The food starts to arrive. Darren talks indie with Adam. I watch
Marcy pick at her salad. “You must have had a bellyful of those
record company dinners by now?”
She smiles for the first time—nervously, hesitantly, but still a
smile—revealing a row of gleaming teeth whiter than her skin. A
shred of purple lettuce is stuck between the front top two. Nice
lips too. I can’t make out the jugs because she’s wearing a baggy
sweater but, if I remember rightly from the gig in Austin, she’s
well stacked for a boiler her size. I don’t remember any of the
fucking songs, but I remember that.
“Nah,” she says, removing the strand of lettuce, “it’s nice,
y’know? People being interested.”
“Have some caviar.” I push a dish of beluga towards her.
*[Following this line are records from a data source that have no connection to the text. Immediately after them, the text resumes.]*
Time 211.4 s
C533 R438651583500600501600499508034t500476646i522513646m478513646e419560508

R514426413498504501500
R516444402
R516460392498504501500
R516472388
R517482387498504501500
“No thanks. I don’t eat fish.”
“So…tell us about your label,” Jimmy says.
“OK…” I clear my throat.
But what is there to tell really? We’ll manufacture your records
and put them in the fucking shops. We’ll try our best not to spend
a red cent unless we’re sure we’ll get it back with interest. We’ll
second-guess you and interfere at every conceivable stage of the
artistic process. We’ll edit and remix tracks without your
permission. We’ll force you to appear on appalling, degrading
kiddies’ TV programmes where you will shake hands with Dobbin the
Donkey and have to explain yourself to a teenage VJ with the
attention span of a Ritalin-fuelled infant. We’ll work you until
you can’t stand up. In collusion with your publishers we’ll try and
license your music to TV adverts for everything from banks to
multinational petrochemical companies. (We’d license it to whaling
fleets and arms dealers too if only they advertised on TV). We’ll
under-account to you and charge you for every recoupable expense
from the staples used to knock your horrendous contract together to
the Coke you had from the fridge in my office. And if it doesn’t
all work out, you’ll be dropped faster than a Plymouth hooker’s
knickers when there’s a big ship in town.
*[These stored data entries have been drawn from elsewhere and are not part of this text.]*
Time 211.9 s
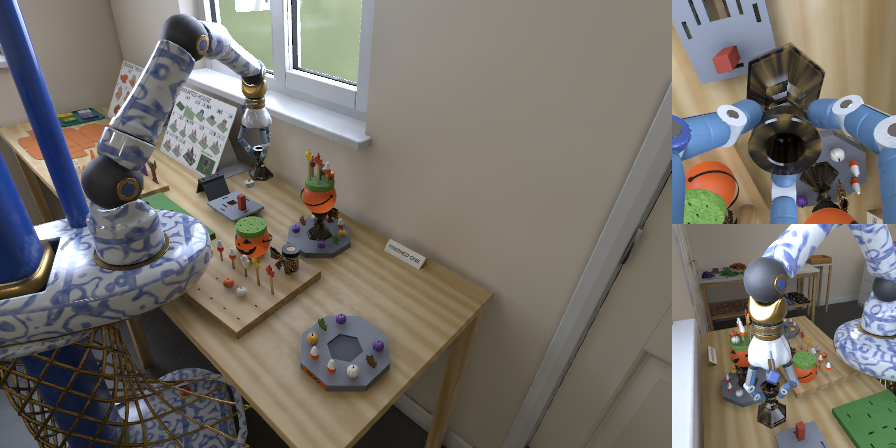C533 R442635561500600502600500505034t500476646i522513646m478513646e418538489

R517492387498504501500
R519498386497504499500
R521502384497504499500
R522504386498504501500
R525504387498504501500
Howzat, you pasty-faced vegetarian hippy cunts? Strap that on
for a fucking laugh.
But, sadly, you can’t say that these days. So I sip water and
talk and they all nod away as I drone on about ‘artistic freedom’
and ‘creative control’ and ‘long-term artist development’ and all
the usual balls until I’m nearly crying with boredom. Finally, when
I can stand it no more, I get up and say, “Excuse me.” I head for
the Gents, leaving Darren to continue his part of the
conversation—B-sides and the guitar solos of Tom Verlaine.
On the way to the toilet I stop at the bar and drink three
double bison grass vodkas. In the toilet I deftly roll a fifty,
lean close into the cistern lid, and snarfle up a heart-stopper.
“Right, you cunts,
let’s fucking rock
…” I say,
before—pausing only to vomit about a kilo of black sturgeon roe
down the toilet—I’m striding manfully back to the table, sweat
breaking out on my forehead and clear bubbles popping and exploding
in my brain.
Well, things livened up after that, I can fucking tell you. I
order a massive round of vodkas and a couple of the band even join
me. I crack a few jokes. One contains the punchline, “No, that’s my
flask.” I talk about making them ‘bigger than U2’. I get more
drinks in…
Things get blurry and I find myself sitting next to Marcy,
pressing myself closer and asking about her childhood and shit like
that. Christ, she’s fit. Maybe if I…no, must remain
professional.
I get the Russkis to turn the music up and I drag one of the
waiters in and make him Cossack-dance for us, throwing twenty-pound
notes at him and laughing my head off. I start singing Clash songs
with the drummer but I keep getting all the words wrong. I start
Cossack-dancing myself, trying to drag Marcy up but she’s not
really into it. I order more vodka and then Jimmy is turning to me
and saying, “Hey, thanks for dinner, man. We gotta run.”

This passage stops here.